Report No 779/1/00


Distribution and reticulation systems for potable water represent a large proportion of

the capital invested by water suppliers. These installations are prone to damage by corrosive water that leads to inconvenience to the consumer when water supply is disrupted and financial losses in the repair and maintenance thereof. In many incidents, unaccounted water losses can be related directly to leaking pipelines as a result of corrosion.

Corrosion in long pipelines and in reticulation systems can be managed by controlling the calcium carbonate precipitation potential (CCPP) of the purified water by adjustment of the pH and alkalinity levels. This method is not consistently successful as the adjustment of the desired parameters is not always practically possible due to shortcomings in plant design or a lack of technical knowledge.

There is evidence that monochloramine and sodium silicates can effectively be administered to inhibit corrosion. However, it is seldom utilized for that purpose in the production and distribution of potable water.

The use of monochloramine could serve a two-fold purpose. It is primarily used to preserve microbiological quality of water in a distribution system and as a bacteriostat to prevent biofouling. Secondly, it could be used as corrosion inhibitor. The advantage of chloramination is that trihalomethanes, additional to those formed during the primary disinfection with breakpoint chlorination are not formed, nor are total organic halogens or mutagenicity levels increased.

Sodium silicate is easy to administer and do not pose a health threat since it is non- toxic in the concentrations normally used. It is inexpensive, tasteless, colourless and odourless in water and has no detrimental environmental effects.

The objectives of the research program were as follows:

  1. To determine the extent by which corrosion in steel pipes can be inhibited or reduced by the use of monochloramine or sodium silicates;
  2. To determine whether these two chemicals can be used in combination with any type of coagulant;
  3. To determine the optimal dosages requirements of the chemicals and the conditions necessary for its effective use.

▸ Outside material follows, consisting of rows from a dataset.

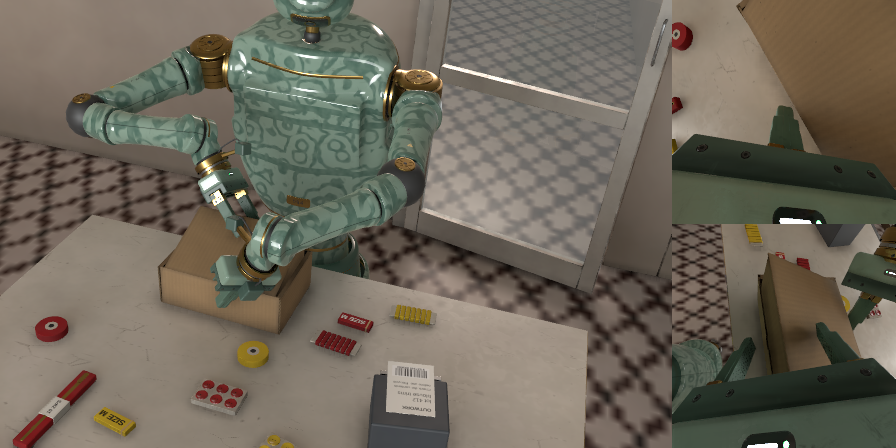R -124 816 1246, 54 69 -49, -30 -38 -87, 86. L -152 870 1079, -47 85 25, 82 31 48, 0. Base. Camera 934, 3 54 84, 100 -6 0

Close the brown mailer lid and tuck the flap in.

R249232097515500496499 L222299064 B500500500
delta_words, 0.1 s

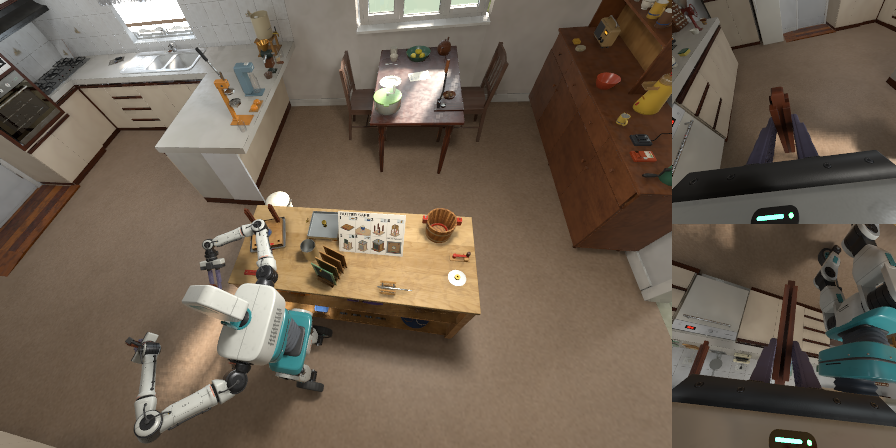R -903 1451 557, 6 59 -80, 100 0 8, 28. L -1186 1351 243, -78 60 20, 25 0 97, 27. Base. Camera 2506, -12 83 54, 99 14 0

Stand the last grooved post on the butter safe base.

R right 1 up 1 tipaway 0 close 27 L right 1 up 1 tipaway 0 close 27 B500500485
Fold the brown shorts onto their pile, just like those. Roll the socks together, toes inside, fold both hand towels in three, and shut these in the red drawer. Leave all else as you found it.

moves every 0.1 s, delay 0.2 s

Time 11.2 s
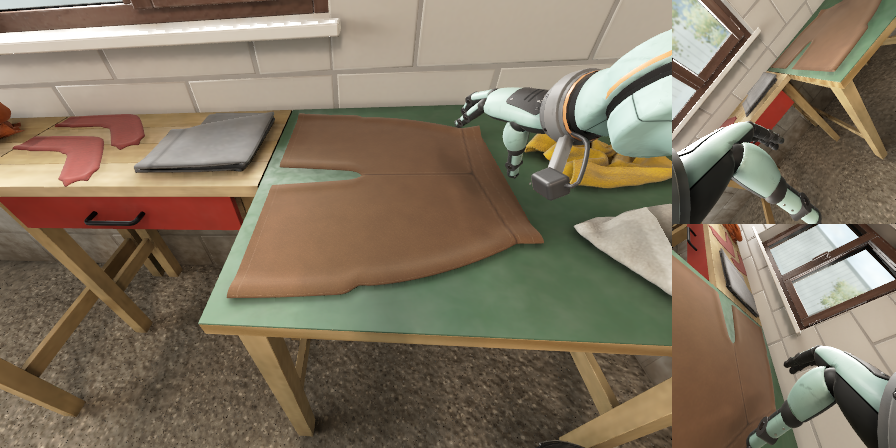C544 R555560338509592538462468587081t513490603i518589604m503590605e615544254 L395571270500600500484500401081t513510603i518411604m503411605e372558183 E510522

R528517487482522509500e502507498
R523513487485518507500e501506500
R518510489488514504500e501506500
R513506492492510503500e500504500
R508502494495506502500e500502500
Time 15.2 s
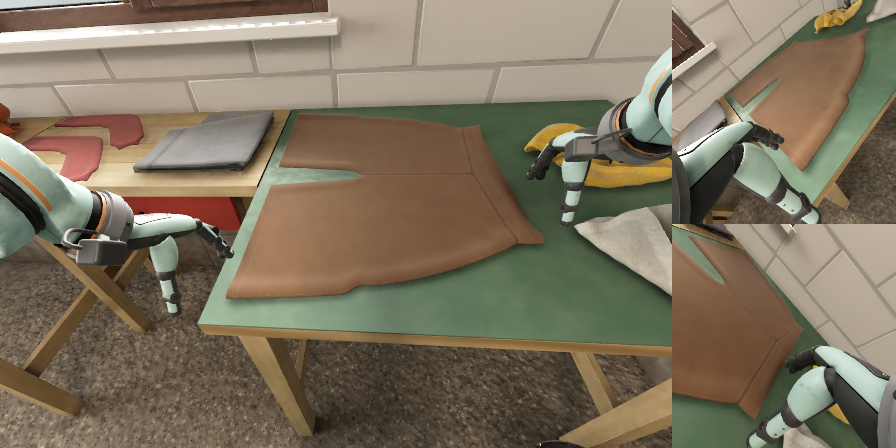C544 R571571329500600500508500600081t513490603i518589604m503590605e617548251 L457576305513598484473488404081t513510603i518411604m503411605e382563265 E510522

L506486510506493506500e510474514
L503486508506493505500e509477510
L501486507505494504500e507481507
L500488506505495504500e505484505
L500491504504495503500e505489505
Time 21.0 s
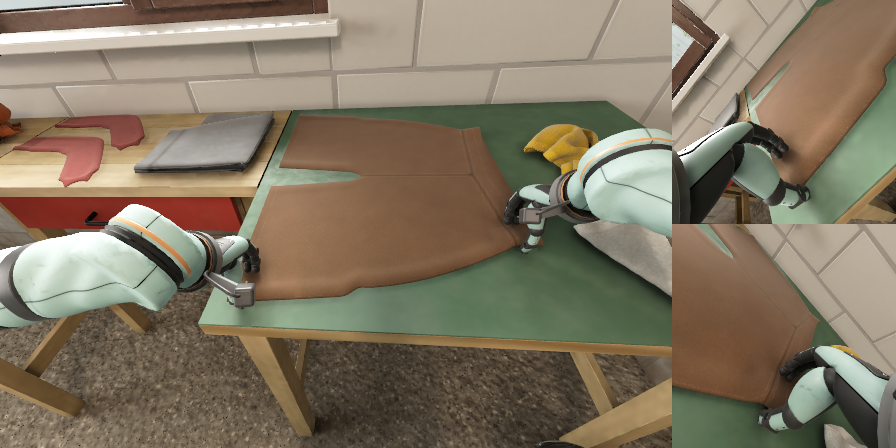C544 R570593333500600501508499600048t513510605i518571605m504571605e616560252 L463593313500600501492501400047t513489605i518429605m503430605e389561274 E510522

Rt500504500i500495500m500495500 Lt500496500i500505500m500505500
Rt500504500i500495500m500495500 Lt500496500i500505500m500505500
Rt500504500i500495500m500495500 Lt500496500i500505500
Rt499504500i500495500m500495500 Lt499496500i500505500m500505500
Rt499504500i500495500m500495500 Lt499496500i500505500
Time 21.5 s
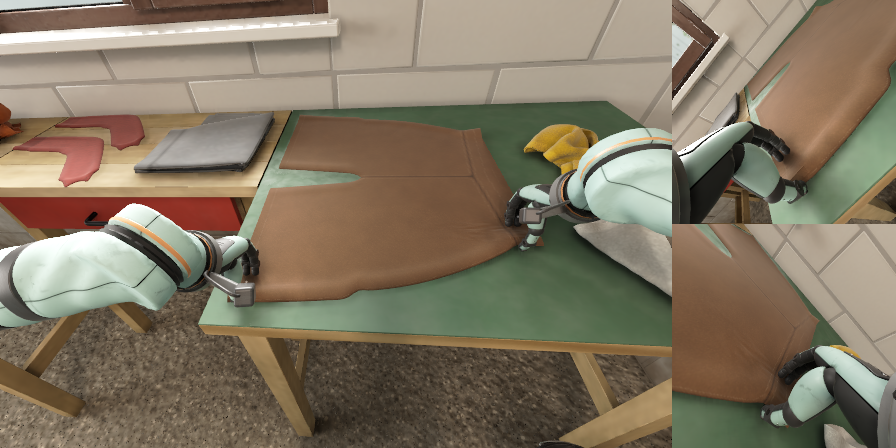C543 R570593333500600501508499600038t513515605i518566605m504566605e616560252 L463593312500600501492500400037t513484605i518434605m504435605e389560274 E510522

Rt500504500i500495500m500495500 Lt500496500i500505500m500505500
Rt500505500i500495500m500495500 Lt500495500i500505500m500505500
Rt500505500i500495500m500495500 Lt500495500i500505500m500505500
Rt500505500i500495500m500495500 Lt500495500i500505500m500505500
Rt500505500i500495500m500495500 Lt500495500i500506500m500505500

Two distinct experiments were undertaken, namely a trial based on weight loss of mild steel coupons exposed to water treated in nine different ways and a second trial with mild steel electrodes exposed to water treated in the same way in which the corrosion rates were measured with electro-chemical techniques.

The aim of the two experiments was to measure both short term and long-term effects on the corrosivity of mild steel with different treatments.

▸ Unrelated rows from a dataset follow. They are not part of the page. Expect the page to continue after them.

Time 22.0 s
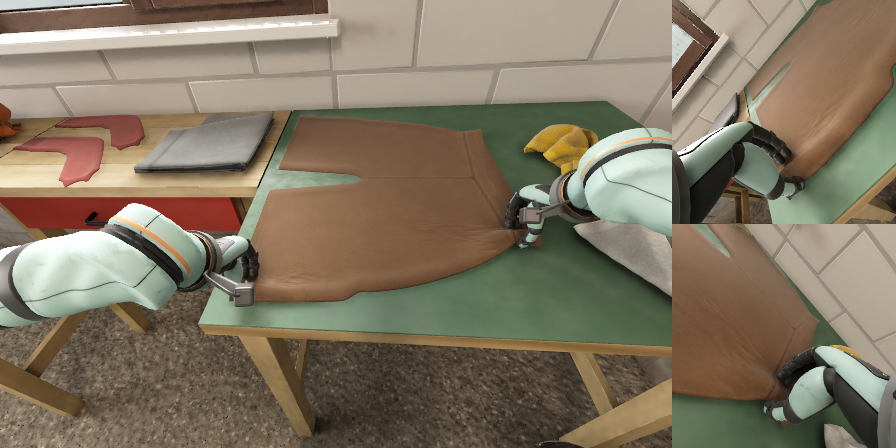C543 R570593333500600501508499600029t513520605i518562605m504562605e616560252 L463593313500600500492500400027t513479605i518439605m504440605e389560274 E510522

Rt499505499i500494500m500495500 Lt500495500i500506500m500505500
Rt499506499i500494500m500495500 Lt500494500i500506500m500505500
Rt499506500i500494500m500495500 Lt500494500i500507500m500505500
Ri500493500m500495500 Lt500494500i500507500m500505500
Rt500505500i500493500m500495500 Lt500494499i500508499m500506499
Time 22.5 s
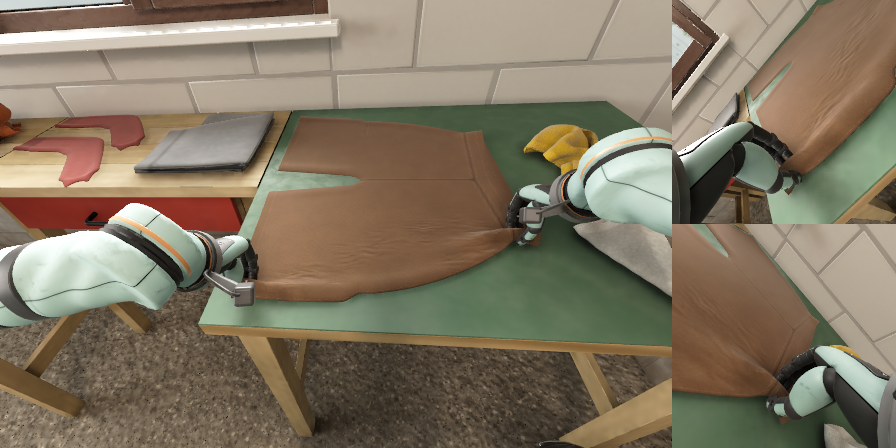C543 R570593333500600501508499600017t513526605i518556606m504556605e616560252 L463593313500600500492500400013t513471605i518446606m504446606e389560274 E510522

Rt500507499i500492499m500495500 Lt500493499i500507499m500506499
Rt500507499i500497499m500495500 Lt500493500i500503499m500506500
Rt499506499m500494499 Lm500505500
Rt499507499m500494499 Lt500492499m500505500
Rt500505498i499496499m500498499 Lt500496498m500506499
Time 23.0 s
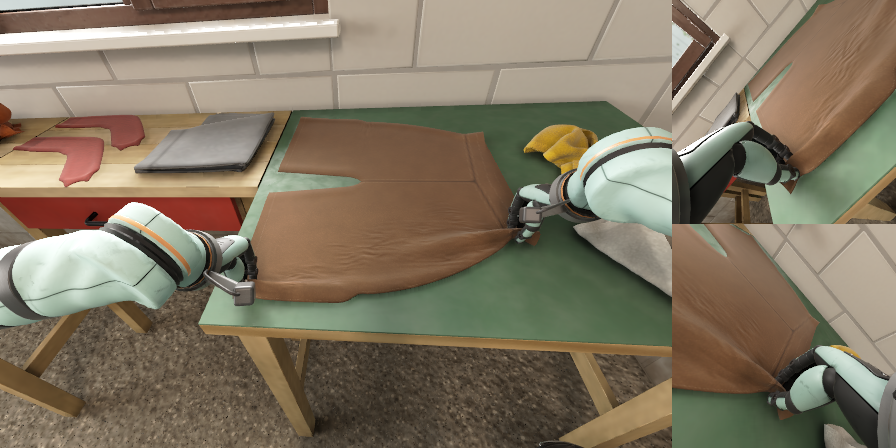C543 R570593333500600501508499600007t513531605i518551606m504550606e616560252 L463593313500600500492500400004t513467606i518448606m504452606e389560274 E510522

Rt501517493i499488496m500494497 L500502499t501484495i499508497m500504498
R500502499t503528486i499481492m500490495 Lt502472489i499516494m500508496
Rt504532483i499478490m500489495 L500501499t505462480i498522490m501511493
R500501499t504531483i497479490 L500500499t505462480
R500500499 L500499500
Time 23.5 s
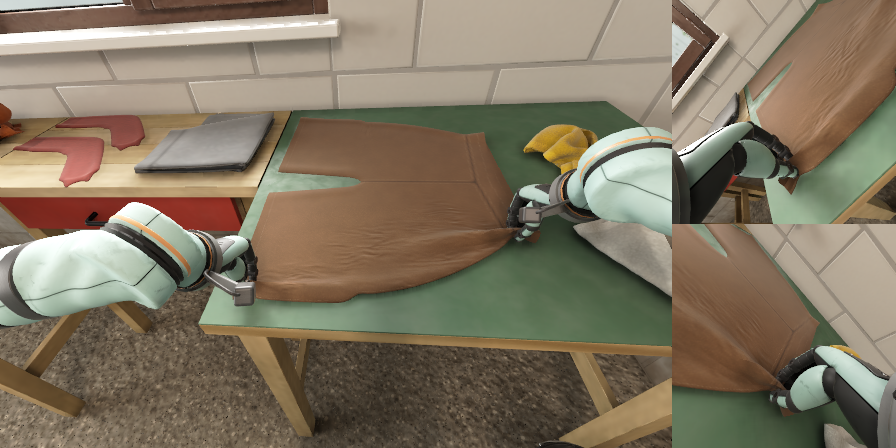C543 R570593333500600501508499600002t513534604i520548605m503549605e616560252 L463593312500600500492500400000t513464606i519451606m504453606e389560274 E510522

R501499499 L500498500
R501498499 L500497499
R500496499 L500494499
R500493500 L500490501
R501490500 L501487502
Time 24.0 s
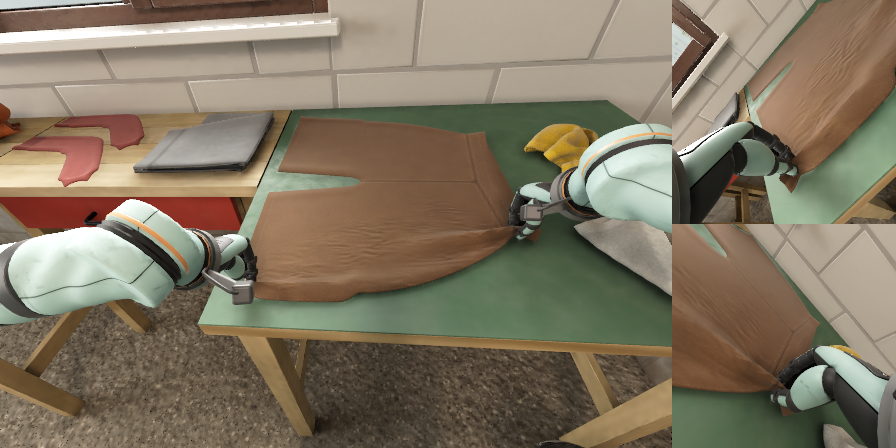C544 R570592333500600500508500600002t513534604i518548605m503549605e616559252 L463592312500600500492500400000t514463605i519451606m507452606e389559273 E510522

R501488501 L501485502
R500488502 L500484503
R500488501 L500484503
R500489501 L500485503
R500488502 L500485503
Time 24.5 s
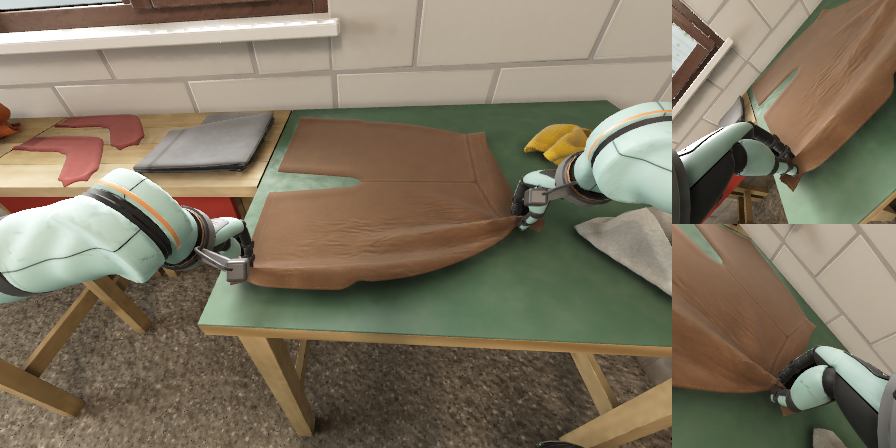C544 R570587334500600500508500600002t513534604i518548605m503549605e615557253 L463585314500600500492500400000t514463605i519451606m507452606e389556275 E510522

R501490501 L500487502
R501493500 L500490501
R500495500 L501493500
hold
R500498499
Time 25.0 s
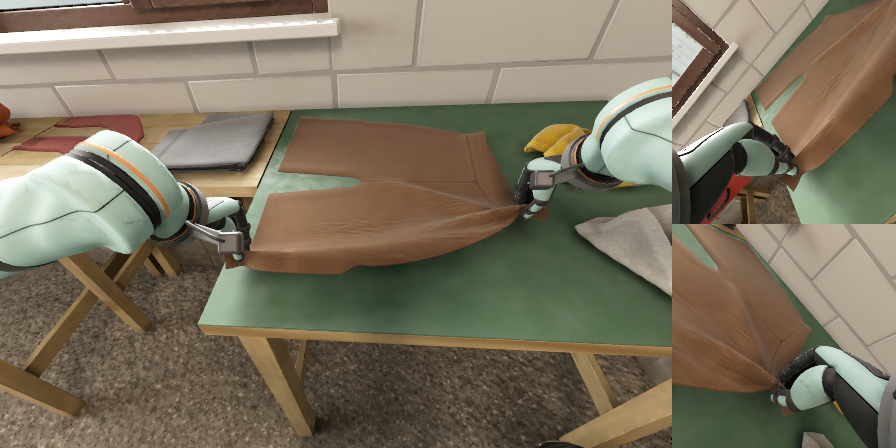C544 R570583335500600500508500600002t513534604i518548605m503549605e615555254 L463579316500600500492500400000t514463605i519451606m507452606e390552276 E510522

The results show clearly that the initial corrosion rates are very high and do not reflect the method of treatment. From this it can be concluded that the long-term performances of a corrosion inhibitor should not be judged on observations made during the first few weeks of exposure of coupons. The time before equilibrium was reached for the experiments described in this document was seven weeks.

In the weight-loss experiments, lower corrosion rates were measured with the addition of monochloramine, even when it was dosed in combination with sodium silicate. Lower corrosion rates were measured with incremental higher dosages.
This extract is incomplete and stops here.